Pokemon Go may open people’s eyes to the world of GPS spoofing, Goward said.
“Well, if I can do it with this, how can I do it with other things and what can that be?” he said.
“Malicious actors in terms of intelligence services in different countries, military folks in different countries, terrorist organizations and criminal networks have all thought that and taken steps to deceive and provide sometimes hazardously misleading information to GPS receivers,” he added. “It really hasn’t been the kind of thing that’s been acknowledged or appreciated by the general public.”
However, the systems are not defended enough to keep bad people out, according to Goward.
“I think my message to people who make policy, both in industry and in the government, is that this location information is way more important than you have given it credit for. And it underpins so many different things. And you really haven’t taken steps to protect it,” he said.
Fortifying devices and receivers so that they are not vulnerable to GPS spoofing would help, Goward said. His group, the Resilient Navigation and Timing Foundation, is also promoting the use of eLORAN, a system that would provide location information in tandem with GPS, allowing monitors to see if GPS is being spoofed.
Will Pokemon Go turn people into criminals? Not likely. But, Goward worries, some who are already willing to break the rules may now have new inspiration and new insight into a way to mess with systems far beyond just a popular video game.

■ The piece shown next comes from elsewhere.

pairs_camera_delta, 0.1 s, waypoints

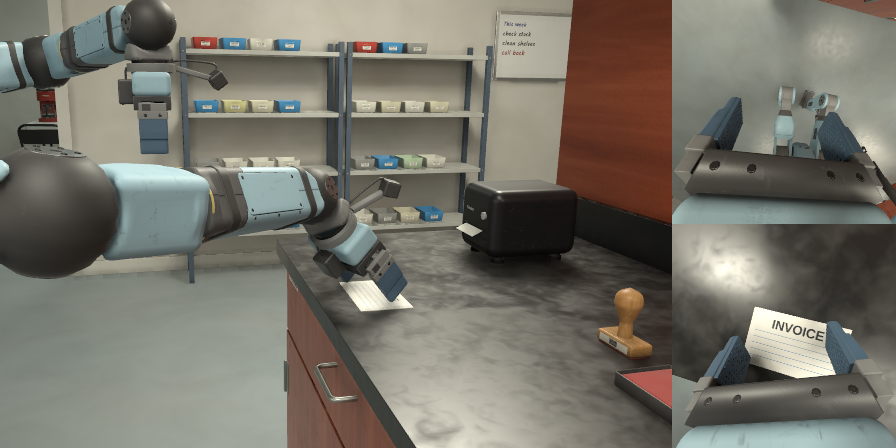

“It’s just another example of the cat getting out of the bag,” he said. “Hopefully, folks will be able to take some mitigation measures before something unfortunate [happens].”
For some Pokemon Go players, finding ways to game the game is educational—like taking something apart to see how it works—as long as you use it to explore, not exploit.
“Figuring how a bank works is great, using that knowledge to steal money is not,” wrote one user. “Figuring out how to location spoof in Pokemon Go is great, using that knowledge to gain an advantage in the game is not.”
Beyond the game, the education factor could work both ways. Some may hone their GEO-cheating skills to attack the GPS that runs our world, while others may explore better ways to defend it.